Author: jeremymanning

problems/2402/gpt5-mini.md

@@ -0,0 +1,70 @@
+# [Problem 2402: Meeting Rooms III](https://leetcode.com/problems/meeting-rooms-iii/description/?envType=daily-question)
+
+## Initial thoughts (stream-of-consciousness)
+- We need to allocate meetings to rooms 0..n-1 following the given rules. The meetings have unique start times; it's natural to sort by start time (or use the given unique starts to process in increasing start).
+- At any meeting start time s, some rooms might already be free (their meeting end <= s). We should track free rooms and busy rooms. A min-heap of free room indices (so we always pick the smallest available room id) and a min-heap of busy rooms keyed by end time (and then room id to break ties) is a common design.

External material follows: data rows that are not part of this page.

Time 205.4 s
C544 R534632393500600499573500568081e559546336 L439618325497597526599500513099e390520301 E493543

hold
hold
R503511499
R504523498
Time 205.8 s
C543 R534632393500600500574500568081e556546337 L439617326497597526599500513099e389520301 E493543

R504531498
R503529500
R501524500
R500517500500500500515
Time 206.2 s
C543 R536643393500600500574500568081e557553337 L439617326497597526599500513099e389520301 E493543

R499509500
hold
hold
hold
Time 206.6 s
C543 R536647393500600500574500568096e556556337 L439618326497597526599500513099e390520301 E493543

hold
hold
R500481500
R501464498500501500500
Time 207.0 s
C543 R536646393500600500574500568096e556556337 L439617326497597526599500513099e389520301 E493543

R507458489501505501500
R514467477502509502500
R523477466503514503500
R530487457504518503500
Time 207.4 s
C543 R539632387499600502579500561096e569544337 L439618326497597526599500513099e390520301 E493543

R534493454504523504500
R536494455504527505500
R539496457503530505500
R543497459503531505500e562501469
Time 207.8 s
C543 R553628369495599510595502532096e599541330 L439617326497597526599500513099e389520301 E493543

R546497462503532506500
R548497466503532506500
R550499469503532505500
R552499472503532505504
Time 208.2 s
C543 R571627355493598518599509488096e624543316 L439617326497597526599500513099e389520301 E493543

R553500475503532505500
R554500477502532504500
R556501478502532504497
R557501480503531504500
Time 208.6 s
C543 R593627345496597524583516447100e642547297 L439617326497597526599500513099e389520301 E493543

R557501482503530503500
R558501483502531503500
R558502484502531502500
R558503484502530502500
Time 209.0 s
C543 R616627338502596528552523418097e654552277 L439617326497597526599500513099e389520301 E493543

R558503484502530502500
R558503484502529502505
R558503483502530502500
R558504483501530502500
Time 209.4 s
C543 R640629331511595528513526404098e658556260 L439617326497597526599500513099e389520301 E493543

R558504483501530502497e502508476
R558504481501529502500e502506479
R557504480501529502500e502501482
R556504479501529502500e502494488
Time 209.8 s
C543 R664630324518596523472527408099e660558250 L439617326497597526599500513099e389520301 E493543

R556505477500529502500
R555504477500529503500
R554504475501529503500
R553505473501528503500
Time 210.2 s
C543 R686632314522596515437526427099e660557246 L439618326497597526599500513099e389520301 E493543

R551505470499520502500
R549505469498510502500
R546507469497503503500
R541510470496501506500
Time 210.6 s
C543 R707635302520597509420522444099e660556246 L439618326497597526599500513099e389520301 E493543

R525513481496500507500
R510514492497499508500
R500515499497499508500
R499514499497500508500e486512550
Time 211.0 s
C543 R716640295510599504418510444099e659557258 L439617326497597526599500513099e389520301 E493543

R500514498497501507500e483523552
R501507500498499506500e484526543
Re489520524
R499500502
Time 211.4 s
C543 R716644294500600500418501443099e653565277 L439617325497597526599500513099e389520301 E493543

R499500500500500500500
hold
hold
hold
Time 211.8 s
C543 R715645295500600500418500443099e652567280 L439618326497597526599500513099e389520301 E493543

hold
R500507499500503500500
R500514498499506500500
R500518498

+- If there is a free room at meeting start s, assign the lowest-numbered free room and schedule it to end at the meeting's end.
+- If no free room exists at start s, the meeting must be delayed until the earliest busy room frees. We should pop the earliest finishing busy room (end_time, room), compute the delayed meeting's new end = end_time + duration, and assign it to that room. Because meetings are processed in original start order, delayed meetings will be considered in the correct priority order (earlier original start first).
+- Maintain counts per room; at the end, return the room with the highest count (ties broken by lowest index).
+
+## Refining the problem, round 2 thoughts
+- Edge cases: n = 1, many meetings — all will be sequentially delayed; algorithm must correctly compute new end times.
+- Need to be careful about tie-breaking when multiple rooms finish at the same time: using a busy heap keyed by (end_time, room_id) ensures that when multiple rooms free simultaneously the popped room is the one with the smallest id, which matches the rule about choosing the smallest-numbered unused room.
+- Complexity: each meeting triggers at most a constant number of heap operations on heaps of size at most n (n <= 100), so overall time is O(m log n) where m = len(meetings). Space O(n) for heaps and counts.
+- Implementation detail: sort meetings by start. For each meeting (s, e):
+  - Release any busy rooms with end_time <= s into the free heap.
+  - If free not empty: pop smallest room, assign, push (e, room) into busy, increment count.
+  - Else: pop earliest busy (end, room), compute new_end = end + (e - s), assign, push (new_end, room) back, increment count.
+- Finally, pick the room with maximum count (tie -> smallest index).
+
+## Attempted solution(s)
+```python
+import heapq
+from typing import List
+
+class Solution:
+    def mostBooked(self, n: int, meetings: List[List[int]]) -> int:
+        # Sort meetings by original start time
+        meetings.sort(key=lambda x: x[0])
+        
+        # Free rooms min-heap by room index
+        free_rooms = list(range(n))
+        heapq.heapify(free_rooms)
+        
+        # Busy rooms min-heap by (end_time, room_index)
+        busy = []
+        
+        # Count of meetings per room
+        counts = [0] * n
+        
+        for s, e in meetings:
+            # Free any rooms that have finished by time s
+            while busy and busy[0][0] <= s:
+                end_time, room = heapq.heappop(busy)
+                heapq.heappush(free_rooms, room)
+            
+            duration = e - s
+            if free_rooms:
+                # assign lowest-numbered free room
+                room = heapq.heappop(free_rooms)
+                counts[room] += 1
+                heapq.heappush(busy, (e, room))
+            else:
+                # no free rooms: delay until earliest room frees
+                end_time, room = heapq.heappop(busy)
+                # meeting starts at end_time and lasts 'duration'
+                new_end = end_time + duration
+                counts[room] += 1
+                heapq.heappush(busy, (new_end, room))
+        
+        # find room with highest count (tie -> lowest index)
+        best_room = 0
+        for i in range(1, n):
+            if counts[i] > counts[best_room]:
+                best_room = i
+        return best_room
+```
+- Notes:
+  - Approach: sort by start time, use two heaps: free_rooms (min room index) and busy (min end time, then room index). For each meeting free any rooms that have finished by its start, otherwise delay by popping earliest busy room and scheduling the meeting to start at that end time.
+  - Complexity: Time O(m log n) where m = number of meetings and n <= 100 (heap ops cost log n). Space O(n) for the heaps and counts.
+  - Important detail: busy heap stores tuples (end_time, room) so when multiple rooms free at the same end time, the one with smaller room id is popped first (tie-breaker), which matches requirement to use the smallest-numbered unused room. The processing order (sorted original starts) ensures delayed meetings are awarded rooms in order of original start times.